First, the small b-value data (0 − 50 s/mm2) were acquired in detail and used for IVIM analysis (Figure 2b). Then, curve fitting was applied to the diffusion signals in the form of an exponential curve using the least squares method. Next, this fitting curve was transformed using Fourier analysis. Finally, the intercept value at 0.05 of the vertical axis was taken as the new IVIM index, in the form of the vascularity-value (V-value) (Figure 3). Here, the Fourier analysis was used to analyze the shape of the fitting curve. In addition, we fixed Intercept value for 0.05 in consideration of a noise error of the signal acquisition.
Figure 2b: Detailed small b-value data (0 − 50 s/mm2) were acquired and used for IVIM analysis.

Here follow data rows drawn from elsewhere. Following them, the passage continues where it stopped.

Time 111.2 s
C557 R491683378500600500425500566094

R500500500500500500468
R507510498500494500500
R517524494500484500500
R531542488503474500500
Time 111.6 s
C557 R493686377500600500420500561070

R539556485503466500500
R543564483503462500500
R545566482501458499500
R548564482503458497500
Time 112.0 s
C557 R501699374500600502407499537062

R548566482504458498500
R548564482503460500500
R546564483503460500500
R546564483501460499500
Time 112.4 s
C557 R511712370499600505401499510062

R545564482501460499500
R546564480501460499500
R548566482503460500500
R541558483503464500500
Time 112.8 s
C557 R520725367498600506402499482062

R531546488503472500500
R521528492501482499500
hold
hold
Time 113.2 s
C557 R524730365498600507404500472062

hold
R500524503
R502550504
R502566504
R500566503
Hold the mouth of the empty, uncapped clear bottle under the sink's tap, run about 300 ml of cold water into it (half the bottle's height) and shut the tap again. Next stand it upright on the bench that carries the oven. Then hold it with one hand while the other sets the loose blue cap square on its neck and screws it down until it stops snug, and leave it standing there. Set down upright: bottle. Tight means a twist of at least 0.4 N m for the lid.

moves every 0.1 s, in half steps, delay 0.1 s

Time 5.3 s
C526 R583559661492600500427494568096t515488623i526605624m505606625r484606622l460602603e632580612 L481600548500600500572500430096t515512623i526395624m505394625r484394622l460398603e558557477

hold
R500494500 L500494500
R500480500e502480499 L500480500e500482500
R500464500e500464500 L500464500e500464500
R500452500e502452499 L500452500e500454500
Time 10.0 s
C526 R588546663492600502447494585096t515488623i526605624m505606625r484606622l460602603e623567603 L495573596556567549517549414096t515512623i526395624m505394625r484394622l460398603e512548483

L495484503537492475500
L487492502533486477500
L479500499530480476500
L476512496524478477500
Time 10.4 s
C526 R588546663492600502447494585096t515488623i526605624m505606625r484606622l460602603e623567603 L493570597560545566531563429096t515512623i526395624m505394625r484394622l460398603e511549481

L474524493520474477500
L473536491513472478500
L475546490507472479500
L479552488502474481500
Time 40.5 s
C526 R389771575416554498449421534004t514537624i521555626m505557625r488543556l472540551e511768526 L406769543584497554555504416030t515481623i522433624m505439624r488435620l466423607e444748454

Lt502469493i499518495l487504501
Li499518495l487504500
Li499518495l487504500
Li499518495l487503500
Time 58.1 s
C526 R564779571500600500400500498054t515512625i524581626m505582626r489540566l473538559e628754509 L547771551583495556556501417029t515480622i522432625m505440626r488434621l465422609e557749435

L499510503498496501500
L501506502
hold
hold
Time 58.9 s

Figure 3: Curve fitting was applied to the diffusion signals to generate an exponential curve using the least squares method. This curve was then translated by Fourier analysis. The intercept value at 0.05 of the vertical axis is the new IVIM index, as the vascularity-value (V-value).
Patients
In this study, the clinical and imaging data of 34 patients (age: 44-84 years; mean age: 67 years) with biopsy-proven prostate cancer were retrospectively evaluated. Ethical review board approval was obtained for this analysis, and informed consent was obtained from all patients. All of the 34 patients underwent a prostatectomy (after MR examination) and had biopsy-proved prostate cancer, with no relevant treatment history at the time of imaging (such as radiotherapy or chemotherapy). In addition, dynamic contrast material-enhanced (DCE) MR images were available for 24 patients.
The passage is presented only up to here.